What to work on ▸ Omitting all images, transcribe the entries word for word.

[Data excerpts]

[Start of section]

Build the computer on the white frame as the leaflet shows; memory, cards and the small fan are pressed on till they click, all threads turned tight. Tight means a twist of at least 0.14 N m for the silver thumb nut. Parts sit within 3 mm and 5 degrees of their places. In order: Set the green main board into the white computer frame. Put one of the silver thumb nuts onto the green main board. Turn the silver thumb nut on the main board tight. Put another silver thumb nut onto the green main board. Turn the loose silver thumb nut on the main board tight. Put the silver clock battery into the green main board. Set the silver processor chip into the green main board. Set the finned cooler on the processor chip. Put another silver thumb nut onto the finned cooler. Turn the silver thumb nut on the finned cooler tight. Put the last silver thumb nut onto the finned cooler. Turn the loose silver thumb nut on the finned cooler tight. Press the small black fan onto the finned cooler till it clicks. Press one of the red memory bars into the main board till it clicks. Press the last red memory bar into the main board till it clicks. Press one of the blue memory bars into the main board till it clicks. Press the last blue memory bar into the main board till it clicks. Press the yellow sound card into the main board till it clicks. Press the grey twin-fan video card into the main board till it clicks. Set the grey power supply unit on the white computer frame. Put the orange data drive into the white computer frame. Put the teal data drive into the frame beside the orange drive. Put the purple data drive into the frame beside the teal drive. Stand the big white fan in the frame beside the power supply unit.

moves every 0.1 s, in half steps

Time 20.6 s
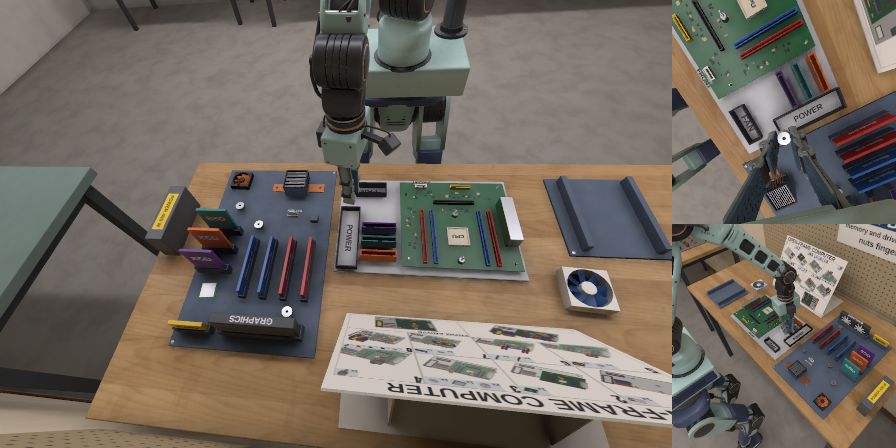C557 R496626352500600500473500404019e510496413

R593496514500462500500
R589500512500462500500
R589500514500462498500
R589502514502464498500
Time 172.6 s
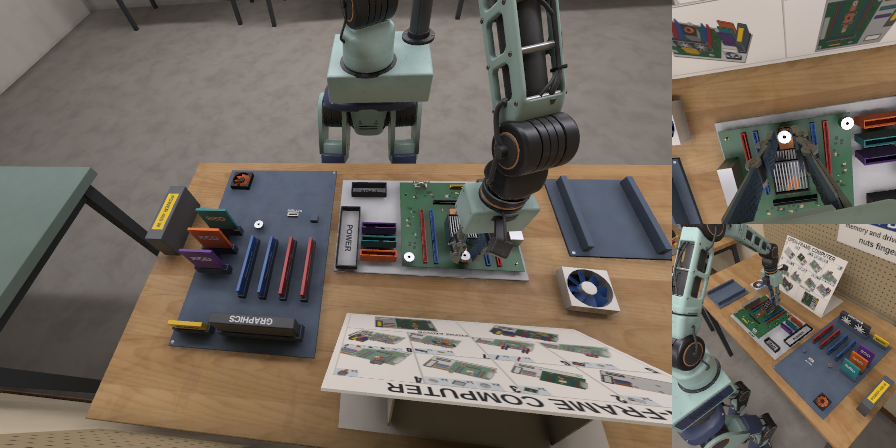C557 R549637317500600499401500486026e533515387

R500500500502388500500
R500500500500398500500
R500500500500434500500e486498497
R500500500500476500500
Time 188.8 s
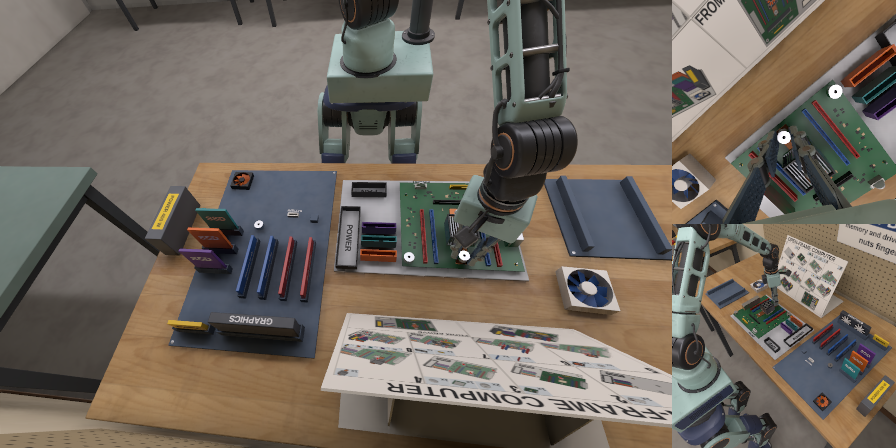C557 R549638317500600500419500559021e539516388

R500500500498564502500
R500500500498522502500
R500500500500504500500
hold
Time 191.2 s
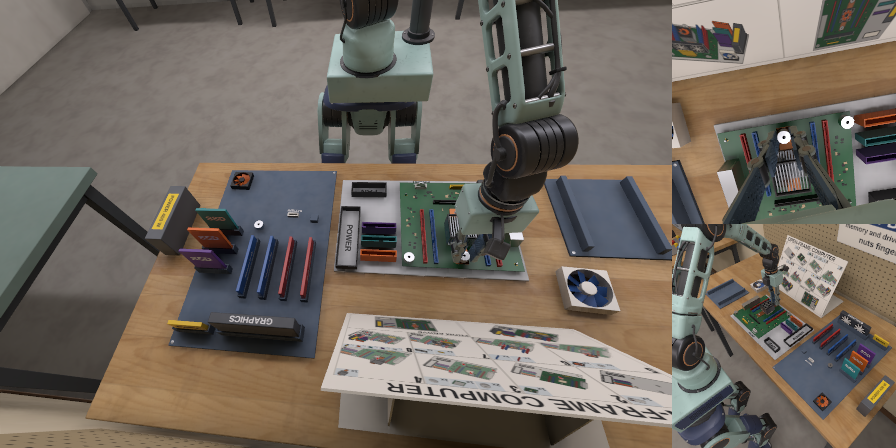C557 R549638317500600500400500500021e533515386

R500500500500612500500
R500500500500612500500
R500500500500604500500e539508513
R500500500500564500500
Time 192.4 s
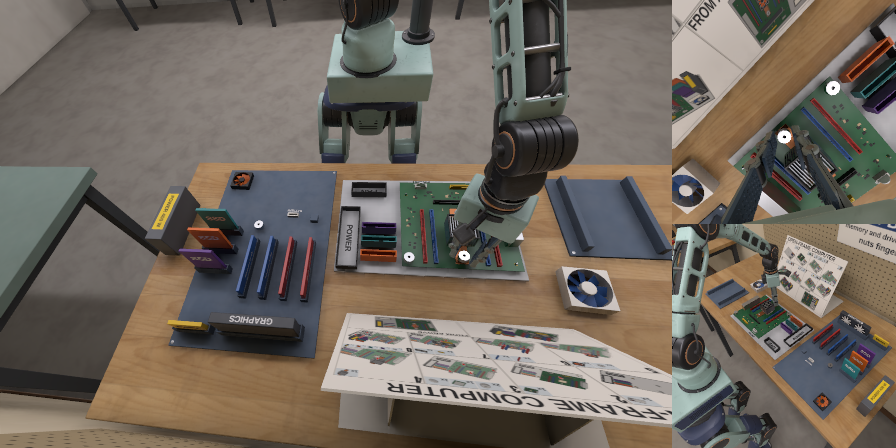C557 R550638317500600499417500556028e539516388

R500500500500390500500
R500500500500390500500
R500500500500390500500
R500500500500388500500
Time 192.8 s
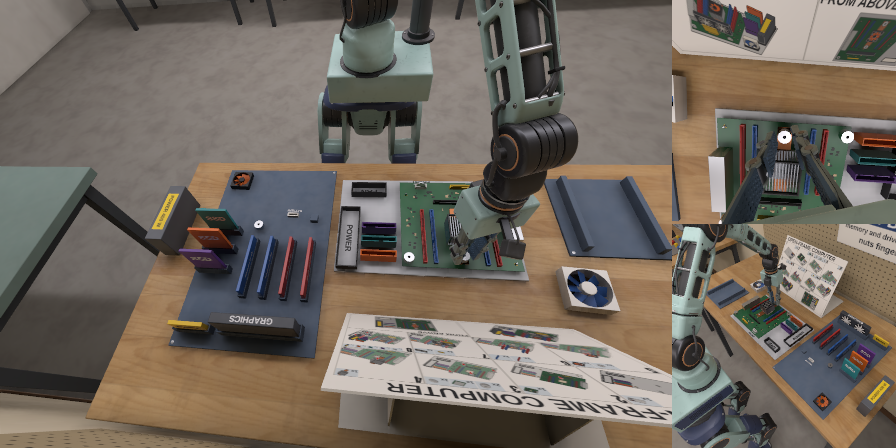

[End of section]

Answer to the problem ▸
Build the computer on the white frame as the leaflet shows; memory, cards and the small fan are pressed on till they click, all threads turned tight. Tight means a twist of at least 0.14 N m for the silver thumb nut. Parts sit within 3 mm and 5 degrees of their places. In order: Set the green main board into the white computer frame. Put one of the silver thumb nuts onto the green main board. Turn the silver thumb nut on the main board tight. Put another silver thumb nut onto the green main board. Turn the loose silver thumb nut on the main board tight. Put the silver clock battery into the green main board. Set the silver processor chip into the green main board. Set the finned cooler on the processor chip. Put another silver thumb nut onto the finned cooler. Turn the silver thumb nut on the finned cooler tight. Put the last silver thumb nut onto the finned cooler. Turn the loose silver thumb nut on the finned cooler tight. Press the small black fan onto the finned cooler till it clicks. Press one of the red memory bars into the main board till it clicks. Press the last red memory bar into the main board till it clicks. Press one of the blue memory bars into the main board till it clicks. Press the last blue memory bar into the main board till it clicks. Press the yellow sound card into the main board till it clicks. Press the grey twin-fan video card into the main board till it clicks. Set the grey power supply unit on the white computer frame. Put the orange data drive into the white computer frame. Put the teal data drive into the frame beside the orange drive. Put the purple data drive into the frame beside the teal drive. Stand the big white fan in the frame beside the power supply unit.

moves every 0.1 s, in half steps

Time 20.6 s
C557 R496626352500600500473500404019e510496413

R593496514500462500500
R589500512500462500500
R589500514500462498500
R589502514502464498500
Time 172.6 s
C557 R549637317500600499401500486026e533515387

R500500500502388500500
R500500500500398500500
R500500500500434500500e486498497
R500500500500476500500
Time 188.8 s
C557 R549638317500600500419500559021e539516388

R500500500498564502500
R500500500498522502500
R500500500500504500500
hold
Time 191.2 s
C557 R549638317500600500400500500021e533515386

R500500500500612500500
R500500500500612500500
R500500500500604500500e539508513
R500500500500564500500
Time 192.4 s
C557 R550638317500600499417500556028e539516388

R500500500500390500500
R500500500500390500500
R500500500500390500500
R500500500500388500500
Time 192.8 s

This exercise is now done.